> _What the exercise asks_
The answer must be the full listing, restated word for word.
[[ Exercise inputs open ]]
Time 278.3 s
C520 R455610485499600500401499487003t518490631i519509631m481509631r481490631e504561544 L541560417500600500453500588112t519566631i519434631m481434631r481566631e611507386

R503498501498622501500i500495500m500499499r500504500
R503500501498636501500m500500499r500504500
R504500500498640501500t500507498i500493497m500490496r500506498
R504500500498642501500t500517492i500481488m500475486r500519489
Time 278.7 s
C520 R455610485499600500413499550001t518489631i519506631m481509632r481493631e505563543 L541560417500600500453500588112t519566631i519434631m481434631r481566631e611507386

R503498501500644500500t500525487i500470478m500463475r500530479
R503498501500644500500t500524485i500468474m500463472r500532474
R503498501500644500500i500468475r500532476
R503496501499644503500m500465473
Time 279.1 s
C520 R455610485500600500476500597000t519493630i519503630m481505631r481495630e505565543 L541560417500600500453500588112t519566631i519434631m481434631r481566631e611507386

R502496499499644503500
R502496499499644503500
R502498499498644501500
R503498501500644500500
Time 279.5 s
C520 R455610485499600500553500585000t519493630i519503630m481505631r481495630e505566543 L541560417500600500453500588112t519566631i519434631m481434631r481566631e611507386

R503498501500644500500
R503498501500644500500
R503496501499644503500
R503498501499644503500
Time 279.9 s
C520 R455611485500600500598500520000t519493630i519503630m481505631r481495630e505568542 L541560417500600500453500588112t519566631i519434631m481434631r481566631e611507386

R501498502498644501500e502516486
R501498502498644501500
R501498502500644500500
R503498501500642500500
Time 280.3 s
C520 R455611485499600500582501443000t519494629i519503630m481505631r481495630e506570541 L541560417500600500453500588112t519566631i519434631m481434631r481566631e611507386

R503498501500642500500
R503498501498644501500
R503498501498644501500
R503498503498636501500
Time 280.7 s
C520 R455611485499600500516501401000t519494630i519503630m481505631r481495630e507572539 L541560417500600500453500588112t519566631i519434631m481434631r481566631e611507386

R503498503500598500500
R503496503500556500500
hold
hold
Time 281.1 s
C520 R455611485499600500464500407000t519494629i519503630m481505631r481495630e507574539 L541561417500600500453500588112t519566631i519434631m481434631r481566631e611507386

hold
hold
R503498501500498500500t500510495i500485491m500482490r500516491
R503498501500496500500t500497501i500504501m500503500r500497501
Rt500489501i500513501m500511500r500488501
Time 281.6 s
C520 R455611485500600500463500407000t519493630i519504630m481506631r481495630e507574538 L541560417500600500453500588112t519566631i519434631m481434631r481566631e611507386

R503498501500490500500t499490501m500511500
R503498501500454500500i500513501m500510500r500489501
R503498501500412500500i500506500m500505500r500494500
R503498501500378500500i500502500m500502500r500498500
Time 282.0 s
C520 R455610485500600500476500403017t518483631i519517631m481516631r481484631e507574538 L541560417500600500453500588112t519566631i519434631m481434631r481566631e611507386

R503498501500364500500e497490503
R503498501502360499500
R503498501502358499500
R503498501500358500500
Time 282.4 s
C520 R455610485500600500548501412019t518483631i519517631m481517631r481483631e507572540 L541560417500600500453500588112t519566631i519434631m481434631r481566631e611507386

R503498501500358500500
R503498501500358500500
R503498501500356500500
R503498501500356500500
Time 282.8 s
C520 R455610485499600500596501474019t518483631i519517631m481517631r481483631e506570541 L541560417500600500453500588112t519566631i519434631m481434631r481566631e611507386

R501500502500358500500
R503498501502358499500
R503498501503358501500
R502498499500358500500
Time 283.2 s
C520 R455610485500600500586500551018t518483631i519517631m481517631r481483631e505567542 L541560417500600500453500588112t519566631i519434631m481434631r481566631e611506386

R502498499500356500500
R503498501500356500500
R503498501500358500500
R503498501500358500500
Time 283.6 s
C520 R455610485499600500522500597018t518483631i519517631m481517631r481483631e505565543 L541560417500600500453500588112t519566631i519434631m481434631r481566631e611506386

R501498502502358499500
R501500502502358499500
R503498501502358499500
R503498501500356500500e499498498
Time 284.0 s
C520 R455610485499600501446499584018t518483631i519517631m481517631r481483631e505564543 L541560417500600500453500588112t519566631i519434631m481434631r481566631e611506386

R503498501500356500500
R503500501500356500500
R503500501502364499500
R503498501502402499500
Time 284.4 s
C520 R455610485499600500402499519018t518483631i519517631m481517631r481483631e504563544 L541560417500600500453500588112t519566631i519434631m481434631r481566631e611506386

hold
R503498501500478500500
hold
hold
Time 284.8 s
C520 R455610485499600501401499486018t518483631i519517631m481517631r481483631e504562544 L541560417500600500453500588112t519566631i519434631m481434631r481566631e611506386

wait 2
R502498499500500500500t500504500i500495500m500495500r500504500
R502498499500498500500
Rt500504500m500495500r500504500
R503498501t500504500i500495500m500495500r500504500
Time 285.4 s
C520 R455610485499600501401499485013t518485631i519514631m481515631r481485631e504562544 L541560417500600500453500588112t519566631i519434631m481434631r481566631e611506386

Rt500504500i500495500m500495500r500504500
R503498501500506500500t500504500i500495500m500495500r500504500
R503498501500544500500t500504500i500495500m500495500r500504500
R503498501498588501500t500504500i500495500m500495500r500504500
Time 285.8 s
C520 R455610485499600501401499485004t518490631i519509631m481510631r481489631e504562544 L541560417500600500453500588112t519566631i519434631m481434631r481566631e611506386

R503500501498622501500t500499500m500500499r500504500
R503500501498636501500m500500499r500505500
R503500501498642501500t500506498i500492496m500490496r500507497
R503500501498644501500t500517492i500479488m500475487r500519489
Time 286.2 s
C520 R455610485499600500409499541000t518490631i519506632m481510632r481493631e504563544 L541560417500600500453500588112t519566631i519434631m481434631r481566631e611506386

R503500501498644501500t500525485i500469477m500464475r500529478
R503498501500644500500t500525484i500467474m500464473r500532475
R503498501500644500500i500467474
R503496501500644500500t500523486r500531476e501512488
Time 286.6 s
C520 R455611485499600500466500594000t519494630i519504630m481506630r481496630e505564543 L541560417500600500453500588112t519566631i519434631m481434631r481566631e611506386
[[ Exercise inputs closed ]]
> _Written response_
Time 278.3 s
C520 R455610485499600500401499487003t518490631i519509631m481509631r481490631e504561544 L541560417500600500453500588112t519566631i519434631m481434631r481566631e611507386

R503498501498622501500i500495500m500499499r500504500
R503500501498636501500m500500499r500504500
R504500500498640501500t500507498i500493497m500490496r500506498
R504500500498642501500t500517492i500481488m500475486r500519489
Time 278.7 s
C520 R455610485499600500413499550001t518489631i519506631m481509632r481493631e505563543 L541560417500600500453500588112t519566631i519434631m481434631r481566631e611507386

R503498501500644500500t500525487i500470478m500463475r500530479
R503498501500644500500t500524485i500468474m500463472r500532474
R503498501500644500500i500468475r500532476
R503496501499644503500m500465473
Time 279.1 s
C520 R455610485500600500476500597000t519493630i519503630m481505631r481495630e505565543 L541560417500600500453500588112t519566631i519434631m481434631r481566631e611507386

R502496499499644503500
R502496499499644503500
R502498499498644501500
R503498501500644500500
Time 279.5 s
C520 R455610485499600500553500585000t519493630i519503630m481505631r481495630e505566543 L541560417500600500453500588112t519566631i519434631m481434631r481566631e611507386

R503498501500644500500
R503498501500644500500
R503496501499644503500
R503498501499644503500
Time 279.9 s
C520 R455611485500600500598500520000t519493630i519503630m481505631r481495630e505568542 L541560417500600500453500588112t519566631i519434631m481434631r481566631e611507386

R501498502498644501500e502516486
R501498502498644501500
R501498502500644500500
R503498501500642500500
Time 280.3 s
C520 R455611485499600500582501443000t519494629i519503630m481505631r481495630e506570541 L541560417500600500453500588112t519566631i519434631m481434631r481566631e611507386

R503498501500642500500
R503498501498644501500
R503498501498644501500
R503498503498636501500
Time 280.7 s
C520 R455611485499600500516501401000t519494630i519503630m481505631r481495630e507572539 L541560417500600500453500588112t519566631i519434631m481434631r481566631e611507386

R503498503500598500500
R503496503500556500500
hold
hold
Time 281.1 s
C520 R455611485499600500464500407000t519494629i519503630m481505631r481495630e507574539 L541561417500600500453500588112t519566631i519434631m481434631r481566631e611507386

hold
hold
R503498501500498500500t500510495i500485491m500482490r500516491
R503498501500496500500t500497501i500504501m500503500r500497501
Rt500489501i500513501m500511500r500488501
Time 281.6 s
C520 R455611485500600500463500407000t519493630i519504630m481506631r481495630e507574538 L541560417500600500453500588112t519566631i519434631m481434631r481566631e611507386

R503498501500490500500t499490501m500511500
R503498501500454500500i500513501m500510500r500489501
R503498501500412500500i500506500m500505500r500494500
R503498501500378500500i500502500m500502500r500498500
Time 282.0 s
C520 R455610485500600500476500403017t518483631i519517631m481516631r481484631e507574538 L541560417500600500453500588112t519566631i519434631m481434631r481566631e611507386

R503498501500364500500e497490503
R503498501502360499500
R503498501502358499500
R503498501500358500500
Time 282.4 s
C520 R455610485500600500548501412019t518483631i519517631m481517631r481483631e507572540 L541560417500600500453500588112t519566631i519434631m481434631r481566631e611507386

R503498501500358500500
R503498501500358500500
R503498501500356500500
R503498501500356500500
Time 282.8 s
C520 R455610485499600500596501474019t518483631i519517631m481517631r481483631e506570541 L541560417500600500453500588112t519566631i519434631m481434631r481566631e611507386

R501500502500358500500
R503498501502358499500
R503498501503358501500
R502498499500358500500
Time 283.2 s
C520 R455610485500600500586500551018t518483631i519517631m481517631r481483631e505567542 L541560417500600500453500588112t519566631i519434631m481434631r481566631e611506386

R502498499500356500500
R503498501500356500500
R503498501500358500500
R503498501500358500500
Time 283.6 s
C520 R455610485499600500522500597018t518483631i519517631m481517631r481483631e505565543 L541560417500600500453500588112t519566631i519434631m481434631r481566631e611506386

R501498502502358499500
R501500502502358499500
R503498501502358499500
R503498501500356500500e499498498
Time 284.0 s
C520 R455610485499600501446499584018t518483631i519517631m481517631r481483631e505564543 L541560417500600500453500588112t519566631i519434631m481434631r481566631e611506386

R503498501500356500500
R503500501500356500500
R503500501502364499500
R503498501502402499500
Time 284.4 s
C520 R455610485499600500402499519018t518483631i519517631m481517631r481483631e504563544 L541560417500600500453500588112t519566631i519434631m481434631r481566631e611506386

hold
R503498501500478500500
hold
hold
Time 284.8 s
C520 R455610485499600501401499486018t518483631i519517631m481517631r481483631e504562544 L541560417500600500453500588112t519566631i519434631m481434631r481566631e611506386

wait 2
R502498499500500500500t500504500i500495500m500495500r500504500
R502498499500498500500
Rt500504500m500495500r500504500
R503498501t500504500i500495500m500495500r500504500
Time 285.4 s
C520 R455610485499600501401499485013t518485631i519514631m481515631r481485631e504562544 L541560417500600500453500588112t519566631i519434631m481434631r481566631e611506386

Rt500504500i500495500m500495500r500504500
R503498501500506500500t500504500i500495500m500495500r500504500
R503498501500544500500t500504500i500495500m500495500r500504500
R503498501498588501500t500504500i500495500m500495500r500504500
Time 285.8 s
C520 R455610485499600501401499485004t518490631i519509631m481510631r481489631e504562544 L541560417500600500453500588112t519566631i519434631m481434631r481566631e611506386

R503500501498622501500t500499500m500500499r500504500
R503500501498636501500m500500499r500505500
R503500501498642501500t500506498i500492496m500490496r500507497
R503500501498644501500t500517492i500479488m500475487r500519489
Time 286.2 s
C520 R455610485499600500409499541000t518490631i519506632m481510632r481493631e504563544 L541560417500600500453500588112t519566631i519434631m481434631r481566631e611506386

R503500501498644501500t500525485i500469477m500464475r500529478
R503498501500644500500t500525484i500467474m500464473r500532475
R503498501500644500500i500467474
R503496501500644500500t500523486r500531476e501512488
Time 286.6 s
C520 R455611485499600500466500594000t519494630i519504630m481506630r481496630e505564543 L541560417500600500453500588112t519566631i519434631m481434631r481566631e611506386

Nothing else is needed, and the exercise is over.